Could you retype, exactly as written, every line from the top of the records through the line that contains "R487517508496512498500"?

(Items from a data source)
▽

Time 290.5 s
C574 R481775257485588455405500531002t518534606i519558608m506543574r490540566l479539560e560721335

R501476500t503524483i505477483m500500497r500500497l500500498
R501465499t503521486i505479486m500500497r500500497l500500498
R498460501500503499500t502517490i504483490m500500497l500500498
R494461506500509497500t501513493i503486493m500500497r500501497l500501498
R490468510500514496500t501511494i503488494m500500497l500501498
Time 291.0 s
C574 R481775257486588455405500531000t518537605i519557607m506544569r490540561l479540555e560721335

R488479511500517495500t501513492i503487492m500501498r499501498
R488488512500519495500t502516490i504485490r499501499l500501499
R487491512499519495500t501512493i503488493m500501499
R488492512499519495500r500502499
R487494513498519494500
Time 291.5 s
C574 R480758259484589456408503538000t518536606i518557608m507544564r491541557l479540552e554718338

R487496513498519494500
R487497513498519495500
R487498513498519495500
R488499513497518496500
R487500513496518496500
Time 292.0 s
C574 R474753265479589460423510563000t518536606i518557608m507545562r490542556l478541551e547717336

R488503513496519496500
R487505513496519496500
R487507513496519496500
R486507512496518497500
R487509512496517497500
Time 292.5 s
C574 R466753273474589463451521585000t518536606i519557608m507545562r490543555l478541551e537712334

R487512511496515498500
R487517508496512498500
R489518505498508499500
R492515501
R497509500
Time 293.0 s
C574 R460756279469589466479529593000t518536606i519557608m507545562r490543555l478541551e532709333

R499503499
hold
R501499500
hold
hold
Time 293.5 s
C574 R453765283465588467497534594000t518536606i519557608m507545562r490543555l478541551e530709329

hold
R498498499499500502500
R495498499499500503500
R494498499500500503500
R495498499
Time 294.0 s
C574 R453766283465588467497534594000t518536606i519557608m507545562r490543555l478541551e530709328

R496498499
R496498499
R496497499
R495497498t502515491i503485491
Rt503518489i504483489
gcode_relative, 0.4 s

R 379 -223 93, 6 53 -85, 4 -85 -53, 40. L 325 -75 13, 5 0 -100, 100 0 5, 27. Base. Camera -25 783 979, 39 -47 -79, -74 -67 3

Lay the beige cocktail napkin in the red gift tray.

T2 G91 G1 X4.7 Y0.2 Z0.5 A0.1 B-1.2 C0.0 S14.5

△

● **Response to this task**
Time 290.5 s
C574 R481775257485588455405500531002t518534606i519558608m506543574r490540566l479539560e560721335

R501476500t503524483i505477483m500500497r500500497l500500498
R501465499t503521486i505479486m500500497r500500497l500500498
R498460501500503499500t502517490i504483490m500500497l500500498
R494461506500509497500t501513493i503486493m500500497r500501497l500501498
R490468510500514496500t501511494i503488494m500500497l500501498
Time 291.0 s
C574 R481775257486588455405500531000t518537605i519557607m506544569r490540561l479540555e560721335

R488479511500517495500t501513492i503487492m500501498r499501498
R488488512500519495500t502516490i504485490r499501499l500501499
R487491512499519495500t501512493i503488493m500501499
R488492512499519495500r500502499
R487494513498519494500
Time 291.5 s
C574 R480758259484589456408503538000t518536606i518557608m507544564r491541557l479540552e554718338

R487496513498519494500
R487497513498519495500
R487498513498519495500
R488499513497518496500
R487500513496518496500
Time 292.0 s
C574 R474753265479589460423510563000t518536606i518557608m507545562r490542556l478541551e547717336

R488503513496519496500
R487505513496519496500
R487507513496519496500
R486507512496518497500
R487509512496517497500
Time 292.5 s
C574 R466753273474589463451521585000t518536606i519557608m507545562r490543555l478541551e537712334

R487512511496515498500
R487517508496512498500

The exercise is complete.